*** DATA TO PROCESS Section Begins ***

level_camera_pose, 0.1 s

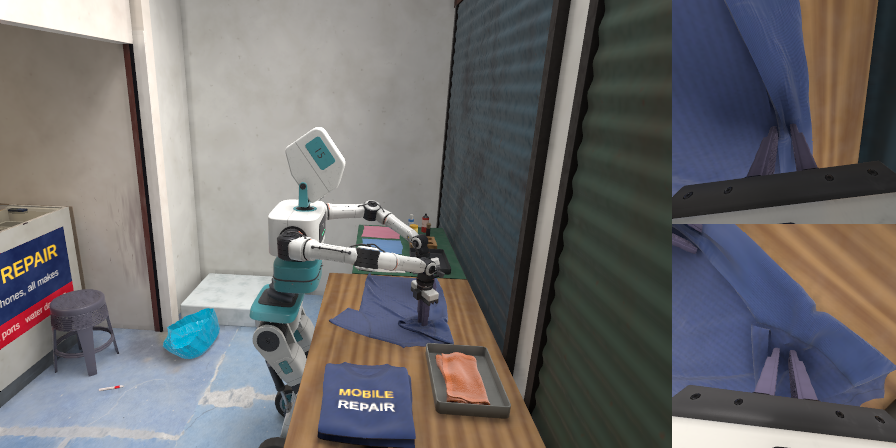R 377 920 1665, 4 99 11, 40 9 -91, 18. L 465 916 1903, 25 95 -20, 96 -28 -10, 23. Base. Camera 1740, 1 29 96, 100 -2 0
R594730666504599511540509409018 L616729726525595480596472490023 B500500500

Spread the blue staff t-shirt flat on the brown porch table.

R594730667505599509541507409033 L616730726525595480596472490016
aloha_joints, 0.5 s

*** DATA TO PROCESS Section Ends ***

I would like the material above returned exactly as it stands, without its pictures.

level_camera_pose, 0.1 s

R 377 920 1665, 4 99 11, 40 9 -91, 18. L 465 916 1903, 25 95 -20, 96 -28 -10, 23. Base. Camera 1740, 1 29 96, 100 -2 0
R594730666504599511540509409018 L616729726525595480596472490023 B500500500

Spread the blue staff t-shirt flat on the brown porch table.

R594730667505599509541507409033 L616730726525595480596472490016
aloha_joints, 0.5 s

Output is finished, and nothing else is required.